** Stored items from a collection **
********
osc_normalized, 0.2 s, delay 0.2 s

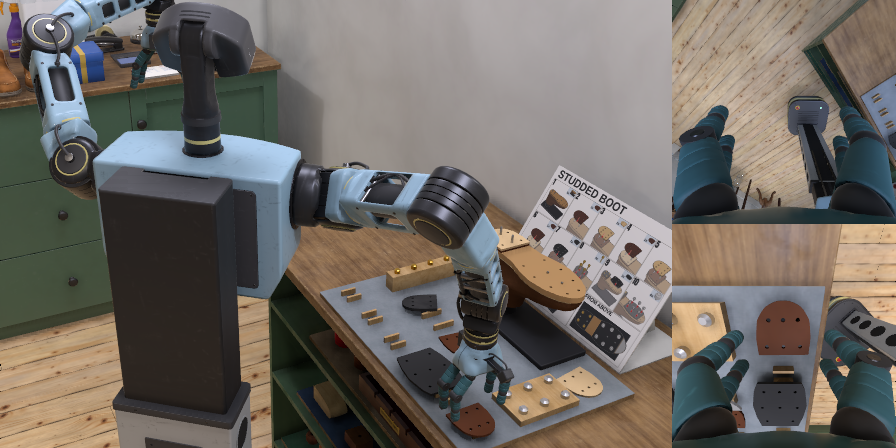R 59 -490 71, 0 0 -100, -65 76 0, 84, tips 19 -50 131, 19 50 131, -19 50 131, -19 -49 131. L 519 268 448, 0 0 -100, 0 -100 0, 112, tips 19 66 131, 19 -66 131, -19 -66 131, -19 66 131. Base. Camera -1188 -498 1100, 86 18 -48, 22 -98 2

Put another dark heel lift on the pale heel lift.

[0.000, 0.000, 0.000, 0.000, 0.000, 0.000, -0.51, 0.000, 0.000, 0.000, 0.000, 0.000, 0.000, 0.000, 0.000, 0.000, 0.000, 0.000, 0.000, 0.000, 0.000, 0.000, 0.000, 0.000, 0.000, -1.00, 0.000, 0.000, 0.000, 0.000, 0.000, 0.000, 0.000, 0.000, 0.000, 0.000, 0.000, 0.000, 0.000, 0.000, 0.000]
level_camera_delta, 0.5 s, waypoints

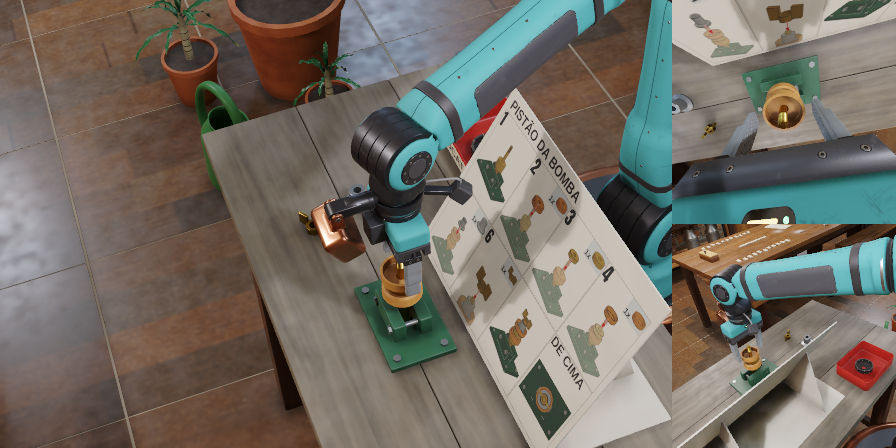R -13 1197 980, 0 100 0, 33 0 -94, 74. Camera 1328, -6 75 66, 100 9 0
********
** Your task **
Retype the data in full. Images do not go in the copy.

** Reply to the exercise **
osc_normalized, 0.2 s, delay 0.2 s

R 59 -490 71, 0 0 -100, -65 76 0, 84, tips 19 -50 131, 19 50 131, -19 50 131, -19 -49 131. L 519 268 448, 0 0 -100, 0 -100 0, 112, tips 19 66 131, 19 -66 131, -19 -66 131, -19 66 131. Base. Camera -1188 -498 1100, 86 18 -48, 22 -98 2

Put another dark heel lift on the pale heel lift.

[0.000, 0.000, 0.000, 0.000, 0.000, 0.000, -0.51, 0.000, 0.000, 0.000, 0.000, 0.000, 0.000, 0.000, 0.000, 0.000, 0.000, 0.000, 0.000, 0.000, 0.000, 0.000, 0.000, 0.000, 0.000, -1.00, 0.000, 0.000, 0.000, 0.000, 0.000, 0.000, 0.000, 0.000, 0.000, 0.000, 0.000, 0.000, 0.000, 0.000, 0.000]
level_camera_delta, 0.5 s, waypoints

R -13 1197 980, 0 100 0, 33 0 -94, 74. Camera 1328, -6 75 66, 100 9 0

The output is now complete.